Des menaces et une tension qui n’augurent rien de bon

La position de François Hollande concernant le conflit en Syrie, totalement calquée sur celle de Washington et visant avant tout à renverser le gouvernement de Bachar al-Assad afin de placer un gouvernement favorable aux intérêts économiques occidentaux, rencontre de plus en plus de difficultés sur le terrain. Les djihadistes reculent et la Syrie, aidée de la Russie et de l’Iran devraient, à terme, renverser les terroristes et la petite frange de rebelles qualifiés par les occidentaux de « modérés » mais dans les faits généralement alliés soit à l’Etat Islamique soit au front al-Nosra (Anciennement al Quaïda).

Une situation inacceptable pour les Etats-Unis et la France qui ont armé, financé et formé des rebelles qui ont rejoint les rangs des groupes terroristes et qui perdent du terrain et de l’influence en Syrie.
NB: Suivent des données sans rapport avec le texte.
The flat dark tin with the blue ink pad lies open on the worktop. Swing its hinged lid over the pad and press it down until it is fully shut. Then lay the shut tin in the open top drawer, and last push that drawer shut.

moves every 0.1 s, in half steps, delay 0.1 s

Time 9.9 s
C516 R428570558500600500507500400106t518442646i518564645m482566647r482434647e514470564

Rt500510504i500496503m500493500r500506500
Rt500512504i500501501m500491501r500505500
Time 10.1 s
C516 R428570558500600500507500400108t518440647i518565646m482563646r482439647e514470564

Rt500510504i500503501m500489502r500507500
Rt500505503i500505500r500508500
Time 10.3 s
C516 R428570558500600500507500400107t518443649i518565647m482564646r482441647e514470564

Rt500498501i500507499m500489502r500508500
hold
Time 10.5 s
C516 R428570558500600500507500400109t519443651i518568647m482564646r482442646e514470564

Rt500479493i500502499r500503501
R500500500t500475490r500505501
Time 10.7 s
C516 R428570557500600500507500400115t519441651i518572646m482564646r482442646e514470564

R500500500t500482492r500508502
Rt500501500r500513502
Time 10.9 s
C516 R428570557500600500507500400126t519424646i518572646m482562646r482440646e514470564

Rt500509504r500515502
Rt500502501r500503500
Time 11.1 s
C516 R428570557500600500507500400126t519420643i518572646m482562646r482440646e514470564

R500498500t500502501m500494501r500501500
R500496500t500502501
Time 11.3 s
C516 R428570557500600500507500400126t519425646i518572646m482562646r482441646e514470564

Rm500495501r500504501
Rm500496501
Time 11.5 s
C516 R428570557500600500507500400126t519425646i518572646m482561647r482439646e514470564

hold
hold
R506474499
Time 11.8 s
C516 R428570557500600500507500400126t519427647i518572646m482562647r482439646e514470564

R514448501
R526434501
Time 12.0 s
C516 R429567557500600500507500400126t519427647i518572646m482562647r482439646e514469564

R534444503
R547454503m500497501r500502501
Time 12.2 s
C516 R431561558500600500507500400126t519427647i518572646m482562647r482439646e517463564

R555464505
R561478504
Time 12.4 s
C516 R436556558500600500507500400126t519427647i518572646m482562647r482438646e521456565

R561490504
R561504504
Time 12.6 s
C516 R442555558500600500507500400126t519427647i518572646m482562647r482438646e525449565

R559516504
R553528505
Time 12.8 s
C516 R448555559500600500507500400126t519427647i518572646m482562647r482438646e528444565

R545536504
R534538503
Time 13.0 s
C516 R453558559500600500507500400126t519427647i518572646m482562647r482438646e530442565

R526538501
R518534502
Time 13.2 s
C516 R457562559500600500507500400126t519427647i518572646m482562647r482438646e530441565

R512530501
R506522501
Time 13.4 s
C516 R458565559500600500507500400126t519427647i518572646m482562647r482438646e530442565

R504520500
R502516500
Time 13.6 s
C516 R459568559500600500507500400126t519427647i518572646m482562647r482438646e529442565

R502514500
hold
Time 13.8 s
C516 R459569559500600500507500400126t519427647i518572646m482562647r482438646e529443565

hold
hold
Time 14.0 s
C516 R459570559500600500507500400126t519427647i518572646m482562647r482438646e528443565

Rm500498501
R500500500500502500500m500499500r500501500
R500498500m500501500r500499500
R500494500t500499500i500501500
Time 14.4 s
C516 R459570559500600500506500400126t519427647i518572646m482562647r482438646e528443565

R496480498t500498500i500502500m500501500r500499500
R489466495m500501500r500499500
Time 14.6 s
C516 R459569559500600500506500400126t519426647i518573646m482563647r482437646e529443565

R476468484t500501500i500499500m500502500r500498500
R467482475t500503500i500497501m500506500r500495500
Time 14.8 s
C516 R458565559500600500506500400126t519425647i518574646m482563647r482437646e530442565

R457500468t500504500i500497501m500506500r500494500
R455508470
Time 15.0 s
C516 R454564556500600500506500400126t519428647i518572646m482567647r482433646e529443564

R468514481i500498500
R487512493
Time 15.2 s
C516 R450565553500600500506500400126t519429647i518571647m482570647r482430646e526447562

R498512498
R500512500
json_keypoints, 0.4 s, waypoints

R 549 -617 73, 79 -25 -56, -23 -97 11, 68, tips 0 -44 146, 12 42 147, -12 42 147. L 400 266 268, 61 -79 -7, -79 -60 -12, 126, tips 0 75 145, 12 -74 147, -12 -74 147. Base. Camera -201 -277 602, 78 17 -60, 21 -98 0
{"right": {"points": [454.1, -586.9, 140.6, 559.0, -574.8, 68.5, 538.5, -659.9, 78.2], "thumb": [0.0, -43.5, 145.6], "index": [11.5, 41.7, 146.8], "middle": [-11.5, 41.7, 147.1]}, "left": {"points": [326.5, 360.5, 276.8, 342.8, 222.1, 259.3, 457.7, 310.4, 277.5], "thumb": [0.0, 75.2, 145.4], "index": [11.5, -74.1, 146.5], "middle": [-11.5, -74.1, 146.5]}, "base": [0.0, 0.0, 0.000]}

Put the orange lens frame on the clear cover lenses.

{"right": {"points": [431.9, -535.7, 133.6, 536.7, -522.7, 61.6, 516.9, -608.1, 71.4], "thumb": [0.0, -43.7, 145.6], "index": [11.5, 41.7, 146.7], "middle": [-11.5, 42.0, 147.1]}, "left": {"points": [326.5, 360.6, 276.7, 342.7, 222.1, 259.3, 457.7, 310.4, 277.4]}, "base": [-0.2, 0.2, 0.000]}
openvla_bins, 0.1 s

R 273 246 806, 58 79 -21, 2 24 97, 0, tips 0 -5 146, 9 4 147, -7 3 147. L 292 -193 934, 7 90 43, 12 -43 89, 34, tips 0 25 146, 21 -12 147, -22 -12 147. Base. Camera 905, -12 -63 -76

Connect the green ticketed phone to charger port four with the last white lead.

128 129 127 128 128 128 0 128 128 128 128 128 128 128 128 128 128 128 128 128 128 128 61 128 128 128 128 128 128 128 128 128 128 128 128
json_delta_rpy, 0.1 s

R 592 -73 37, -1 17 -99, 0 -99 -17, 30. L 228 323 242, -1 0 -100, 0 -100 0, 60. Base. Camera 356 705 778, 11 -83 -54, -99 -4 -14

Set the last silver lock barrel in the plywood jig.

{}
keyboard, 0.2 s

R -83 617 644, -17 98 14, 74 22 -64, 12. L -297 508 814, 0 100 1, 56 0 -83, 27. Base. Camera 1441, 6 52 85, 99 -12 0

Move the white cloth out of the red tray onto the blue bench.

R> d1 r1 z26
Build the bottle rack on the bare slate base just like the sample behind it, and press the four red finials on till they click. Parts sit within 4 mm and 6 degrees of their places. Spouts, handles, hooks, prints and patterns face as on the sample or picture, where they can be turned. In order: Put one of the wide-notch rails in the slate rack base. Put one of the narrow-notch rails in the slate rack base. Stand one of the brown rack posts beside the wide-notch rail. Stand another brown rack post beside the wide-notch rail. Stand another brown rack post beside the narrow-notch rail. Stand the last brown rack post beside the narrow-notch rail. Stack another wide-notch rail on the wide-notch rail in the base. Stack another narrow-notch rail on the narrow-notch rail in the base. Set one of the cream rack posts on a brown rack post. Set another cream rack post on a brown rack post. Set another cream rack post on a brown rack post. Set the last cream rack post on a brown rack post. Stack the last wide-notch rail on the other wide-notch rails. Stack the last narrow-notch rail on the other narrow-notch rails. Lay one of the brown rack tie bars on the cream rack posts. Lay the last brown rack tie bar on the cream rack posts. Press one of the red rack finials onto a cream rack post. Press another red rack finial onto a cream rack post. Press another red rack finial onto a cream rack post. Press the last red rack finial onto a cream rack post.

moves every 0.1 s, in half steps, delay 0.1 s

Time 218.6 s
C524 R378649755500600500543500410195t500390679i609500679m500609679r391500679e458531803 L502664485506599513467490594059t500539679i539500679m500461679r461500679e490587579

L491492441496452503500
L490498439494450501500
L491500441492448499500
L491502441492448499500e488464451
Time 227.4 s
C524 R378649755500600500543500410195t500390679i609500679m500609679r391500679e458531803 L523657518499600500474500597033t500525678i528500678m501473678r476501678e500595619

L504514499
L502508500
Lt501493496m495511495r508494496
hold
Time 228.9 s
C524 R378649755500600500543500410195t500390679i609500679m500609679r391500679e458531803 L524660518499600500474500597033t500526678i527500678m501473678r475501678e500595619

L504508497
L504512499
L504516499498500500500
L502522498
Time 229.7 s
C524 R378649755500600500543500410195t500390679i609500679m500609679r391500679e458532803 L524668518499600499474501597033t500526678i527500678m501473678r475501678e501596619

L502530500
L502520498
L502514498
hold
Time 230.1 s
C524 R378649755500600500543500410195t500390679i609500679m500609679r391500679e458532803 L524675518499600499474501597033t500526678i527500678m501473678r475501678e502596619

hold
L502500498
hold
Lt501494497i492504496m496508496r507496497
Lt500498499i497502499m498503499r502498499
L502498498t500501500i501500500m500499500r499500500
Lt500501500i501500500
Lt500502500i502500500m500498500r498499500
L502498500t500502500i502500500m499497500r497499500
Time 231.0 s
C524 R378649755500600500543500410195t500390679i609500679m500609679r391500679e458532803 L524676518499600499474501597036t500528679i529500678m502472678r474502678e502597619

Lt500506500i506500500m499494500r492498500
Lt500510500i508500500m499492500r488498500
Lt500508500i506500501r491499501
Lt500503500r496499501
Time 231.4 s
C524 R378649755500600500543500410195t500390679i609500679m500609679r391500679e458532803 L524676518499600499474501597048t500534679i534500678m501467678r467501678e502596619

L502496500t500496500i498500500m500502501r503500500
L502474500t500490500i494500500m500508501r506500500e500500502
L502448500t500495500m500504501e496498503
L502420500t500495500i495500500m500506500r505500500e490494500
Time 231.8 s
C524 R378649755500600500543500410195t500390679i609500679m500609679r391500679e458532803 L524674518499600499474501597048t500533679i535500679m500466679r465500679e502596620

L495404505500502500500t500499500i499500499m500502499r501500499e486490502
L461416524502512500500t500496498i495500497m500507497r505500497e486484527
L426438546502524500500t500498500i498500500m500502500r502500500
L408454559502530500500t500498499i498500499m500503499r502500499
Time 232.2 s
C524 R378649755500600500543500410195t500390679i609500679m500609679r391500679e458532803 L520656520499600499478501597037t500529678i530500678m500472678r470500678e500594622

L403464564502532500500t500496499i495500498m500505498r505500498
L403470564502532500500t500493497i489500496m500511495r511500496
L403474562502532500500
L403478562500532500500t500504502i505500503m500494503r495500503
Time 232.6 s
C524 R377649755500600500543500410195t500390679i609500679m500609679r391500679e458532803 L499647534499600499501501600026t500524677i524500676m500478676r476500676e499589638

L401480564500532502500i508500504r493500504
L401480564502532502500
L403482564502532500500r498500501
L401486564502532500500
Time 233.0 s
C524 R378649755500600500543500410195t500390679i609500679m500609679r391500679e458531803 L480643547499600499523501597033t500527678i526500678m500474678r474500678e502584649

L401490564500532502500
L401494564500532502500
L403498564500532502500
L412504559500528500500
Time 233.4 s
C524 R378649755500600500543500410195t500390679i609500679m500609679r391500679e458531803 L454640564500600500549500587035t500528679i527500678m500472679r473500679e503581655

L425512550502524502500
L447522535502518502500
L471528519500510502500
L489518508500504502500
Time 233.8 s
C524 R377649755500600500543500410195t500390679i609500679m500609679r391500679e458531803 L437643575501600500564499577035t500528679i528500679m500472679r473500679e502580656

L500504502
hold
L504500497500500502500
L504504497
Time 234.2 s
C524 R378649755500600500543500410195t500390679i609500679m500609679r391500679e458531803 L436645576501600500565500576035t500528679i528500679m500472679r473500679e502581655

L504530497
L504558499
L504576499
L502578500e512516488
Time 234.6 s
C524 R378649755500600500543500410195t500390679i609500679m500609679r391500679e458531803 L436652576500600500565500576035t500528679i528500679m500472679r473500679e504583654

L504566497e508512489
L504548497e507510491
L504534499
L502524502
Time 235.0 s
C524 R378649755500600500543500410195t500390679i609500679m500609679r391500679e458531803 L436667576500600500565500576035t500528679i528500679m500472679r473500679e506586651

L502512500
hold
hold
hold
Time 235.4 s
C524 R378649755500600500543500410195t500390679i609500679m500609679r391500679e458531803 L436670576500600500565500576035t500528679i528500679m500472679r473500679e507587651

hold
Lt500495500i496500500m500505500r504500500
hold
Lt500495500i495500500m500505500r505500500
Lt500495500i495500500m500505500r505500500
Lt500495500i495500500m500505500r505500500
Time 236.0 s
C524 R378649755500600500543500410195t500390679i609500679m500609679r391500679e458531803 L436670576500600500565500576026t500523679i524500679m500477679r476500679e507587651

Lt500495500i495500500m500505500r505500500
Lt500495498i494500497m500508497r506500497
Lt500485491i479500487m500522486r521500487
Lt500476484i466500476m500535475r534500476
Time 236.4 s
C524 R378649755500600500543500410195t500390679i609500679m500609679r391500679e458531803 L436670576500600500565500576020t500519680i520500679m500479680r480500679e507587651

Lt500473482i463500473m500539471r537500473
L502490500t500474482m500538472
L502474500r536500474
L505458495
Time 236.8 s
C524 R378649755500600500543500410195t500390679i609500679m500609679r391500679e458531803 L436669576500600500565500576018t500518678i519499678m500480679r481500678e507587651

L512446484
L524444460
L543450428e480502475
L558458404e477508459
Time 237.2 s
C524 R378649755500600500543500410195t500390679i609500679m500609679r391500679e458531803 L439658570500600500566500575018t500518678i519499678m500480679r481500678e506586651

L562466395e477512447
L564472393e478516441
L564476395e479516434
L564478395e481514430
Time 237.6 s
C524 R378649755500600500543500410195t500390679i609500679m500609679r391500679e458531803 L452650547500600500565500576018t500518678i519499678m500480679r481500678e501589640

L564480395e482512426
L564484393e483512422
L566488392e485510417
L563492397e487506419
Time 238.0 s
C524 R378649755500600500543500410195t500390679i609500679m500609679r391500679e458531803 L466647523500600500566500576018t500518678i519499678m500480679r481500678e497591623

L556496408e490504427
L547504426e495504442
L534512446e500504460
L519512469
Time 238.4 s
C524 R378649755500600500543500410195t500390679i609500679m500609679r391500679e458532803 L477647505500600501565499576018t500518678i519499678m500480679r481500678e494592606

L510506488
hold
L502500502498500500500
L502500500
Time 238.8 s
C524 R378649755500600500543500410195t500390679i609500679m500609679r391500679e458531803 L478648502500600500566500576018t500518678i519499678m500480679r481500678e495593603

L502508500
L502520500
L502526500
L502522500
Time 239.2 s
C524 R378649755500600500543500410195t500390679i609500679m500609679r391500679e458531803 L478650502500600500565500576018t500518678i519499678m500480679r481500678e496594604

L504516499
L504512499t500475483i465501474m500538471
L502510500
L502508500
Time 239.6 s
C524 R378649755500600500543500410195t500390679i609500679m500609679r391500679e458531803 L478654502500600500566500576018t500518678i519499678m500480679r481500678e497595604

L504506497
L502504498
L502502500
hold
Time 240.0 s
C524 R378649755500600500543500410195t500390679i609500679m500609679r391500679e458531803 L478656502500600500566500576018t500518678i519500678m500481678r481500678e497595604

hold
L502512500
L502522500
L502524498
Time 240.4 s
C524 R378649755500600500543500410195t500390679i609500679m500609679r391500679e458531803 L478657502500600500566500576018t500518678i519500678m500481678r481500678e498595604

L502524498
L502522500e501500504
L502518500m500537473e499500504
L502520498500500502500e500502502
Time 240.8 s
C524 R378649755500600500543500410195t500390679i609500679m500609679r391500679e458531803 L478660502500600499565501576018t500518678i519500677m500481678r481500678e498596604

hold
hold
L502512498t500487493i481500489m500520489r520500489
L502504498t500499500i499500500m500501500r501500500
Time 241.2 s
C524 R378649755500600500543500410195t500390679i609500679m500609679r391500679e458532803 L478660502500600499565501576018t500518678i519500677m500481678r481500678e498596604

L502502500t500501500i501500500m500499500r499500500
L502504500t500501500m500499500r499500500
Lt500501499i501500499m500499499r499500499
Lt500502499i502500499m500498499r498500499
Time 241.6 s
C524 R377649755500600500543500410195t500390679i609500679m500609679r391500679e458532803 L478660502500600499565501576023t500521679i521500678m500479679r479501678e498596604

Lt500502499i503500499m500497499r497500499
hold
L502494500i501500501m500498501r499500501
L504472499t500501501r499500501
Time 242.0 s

Les Etats-Unis et la France jouent leur vatout avec des menaces qui ne devraient certainement pas inquiéter l’ours russe.

Si effectivement, les occidentaux menaient les russes à la Cour pénale internationale, il y a fort à parier que ceux-ci devraient répondre aux mêmes faits pour les guerres en Irak et en Libye mais aussi les frappes de drones tuant de nombreux civils. Sans oublier l’envoi d’armes par la France en dépit de l’interdiction européenne ou encore les « bavures » de l’armée américaine qui a, à plusieurs reprises, bombardé les forces syriennes ou encore les forces irakiennes.

Quoi qu’il en soit, un nouveau refroidissement des relations avec la Russie, des menaces et une relance des programmes nucléaires n’augurent rien de bon et la probabilité d’un fait déclenchant une nouvelle guerre mondiale ne cesse de monter au point de devenir une probabilité qui est loin d’être négligeable.